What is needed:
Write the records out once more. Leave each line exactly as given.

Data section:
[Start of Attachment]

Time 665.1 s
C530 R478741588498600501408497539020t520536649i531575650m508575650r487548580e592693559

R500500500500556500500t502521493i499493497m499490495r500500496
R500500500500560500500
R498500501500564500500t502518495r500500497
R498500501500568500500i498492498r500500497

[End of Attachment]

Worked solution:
Time 665.1 s
C530 R478741588498600501408497539020t520536649i531575650m508575650r487548580e592693559

R500500500500556500500t502521493i499493497m499490495r500500496
R500500500500560500500
R498500501500564500500t502518495r500500497
R498500501500568500500i498492498r500500497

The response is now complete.